Por: Mariana Alejandra Pilco Calizaya.
“Tienes que aprender a cocinar para que tu marido no te abandone” Esta es la filosofía de mi abuela Amparo. Una mujer de 78 años, amante de la limpieza, bondadosa y complaciente con los necesitados. Jamás ha permitido que un hombre toque algún plato u escoba en su casa ni que una mujer se vista mal o que tenga el cabello suelto como una “bruja”. Es su filosofía y forma de vivir, guste o disguste.
Es la menor de cuatro hermanas. Proviene de una
familia disfuncional. Vivió en una época en la que era mejor, callar y nunca
contradecir. Es la hija que estaba lista para la vida, la única que comprendía
su posición en el hogar, mientras que sus hermanas “descarriadas” querían ser
independientes, tener una carrera y viajar por el mundo. Su lugar era, fue y
será la cocina.
¿Siempre fue así? Tiempo atrás, ella reflejaba mucha
dulzura cuando se quedaba en casa tejiendo chompas y chalinas. Se levantaba a
las seis de la mañana y se colocaba cinco, seis hasta siete chompas. Iba a la
tienda para comprar los víveres y cocinaba en sus ollitas mientras escuchaba
Radio Felicidad. Solía pasear y de vez en cuando visitar a sus comadres y
ahijados. Esperaba a mi abuelo para que cierre todas las puertas y apague todas
las luces. Era su rutina.
Sus consejos no parecían malos. Frases como “ve a
jugar con tus muñecas, los autos son muy aburridos” o “solo las niñas tristes
se ponen prendas oscuras” eran inofensivos y amables. Todo empeoró cuando
empezamos a crecer.
A pesar de los gratos obsequios que nos entregaba, nos
decía que deberíamos vestirnos con falda y polos de cuello tortuga para no
llamar la atención de los hombres en las calles. La comida que preparábamos
tenía que ser perfecta en el sabor, color y su presentación en la mesa. Cada
vez que la visitábamos, nos decía las “graves” consecuencias de tener enamorado
antes de los veinticinco y vivir solas o separadas de la familia. Es lamentable
que en todos sus cumplidos termine diciendo: “…porque así serás una buena
esposa”
No podemos reclamarle del todo, gracias a ella
aprendimos muchas cosas como coser, barrer, cocinar, tejer, lavar y limpiar. Pero
mi madre se sentía muy incómoda. Cada vez que tenía la oportunidad de
comprarnos cosas, mi abuela la criticaba: “¿Por qué tan corto? ¿por qué tan llamativo?
¿Por qué oscuro? Las estas educando mal, lo mejor sería que vivieran conmigo”.

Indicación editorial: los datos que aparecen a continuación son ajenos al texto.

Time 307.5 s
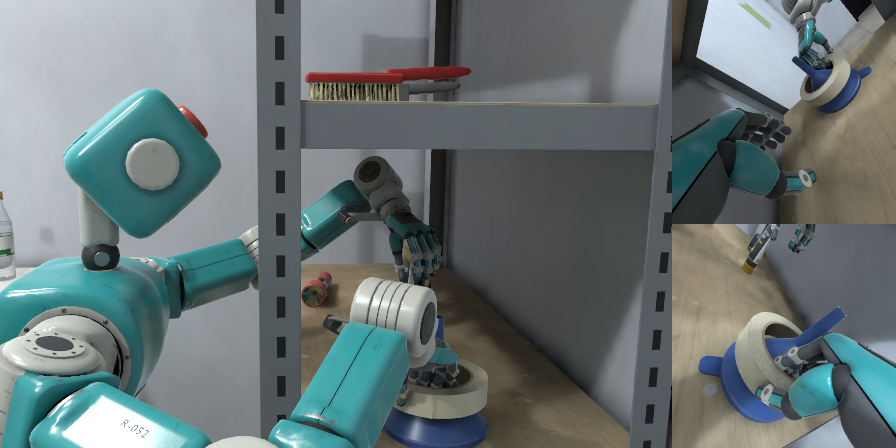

Esa última frase fue la cereza del pastel. Mi madre no pudo soportarlo más, solo
le tomó una semana para conseguir una pequeña casita, llevarnos en un camión de
carga y empezar de nuevo.
Pasaron casi seis años. Mientras armábamos el árbol de
Navidad, recibimos una llamada de mi padre. A mi abuela le diagnosticaron malformación
de Chiari, una enfermedad en la que una pequeña porción del cerebro desciende a
la columna vertebral, Mi padre nos suplicó que viajáramos para visitarla.
Al llegar a su casa, mi abuelo nos abrió la puerta.

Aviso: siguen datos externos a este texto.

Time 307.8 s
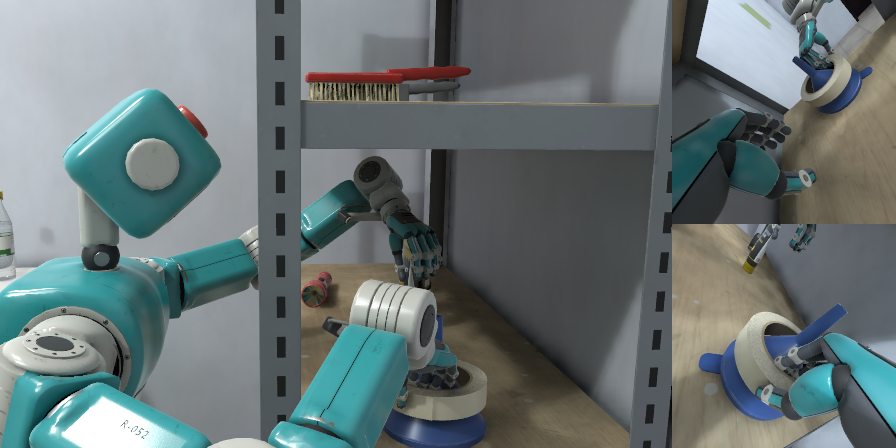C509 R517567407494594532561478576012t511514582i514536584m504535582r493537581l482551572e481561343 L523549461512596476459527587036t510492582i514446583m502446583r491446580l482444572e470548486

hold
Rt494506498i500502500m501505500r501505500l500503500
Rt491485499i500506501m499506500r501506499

Nos saludó con alegría. Estaba empapado, al parecer estaba lavando su ropa a
mano. Mi abuela se encontraba en el sofá. Cuando nos miró, se levantó, pero
extrañamente caminaba como si estuviera tambaleando de izquierda a derecha. Mi
padre la sujetó de un brazo. Se veía tan diferente. Vestía con un buzo ancho y
una chompa negra, estaba desmaquillada aún con sus ruleros en la cabeza.
Cuando estábamos almorzando, mi madre comentó sobre
las carreras que mis hermanas y a mí habíamos elegido. Esperábamos una queja
suya o que nuevamente la critique a mi madre. ¡Oh sorpresa! Mi abuela le agradó
mucho la noticia: “Me siento muy orgullosa de ustedes, mi manera de pensar ya
no es la misma. Esta enfermedad me ha afectado mucho. Ya no puedo pasear, comer
o vestir como antes. Quiero que sean profesionales y que sean mejores que yo,
no esperen que algo malo les pase para que se den cuenta de sus errores”.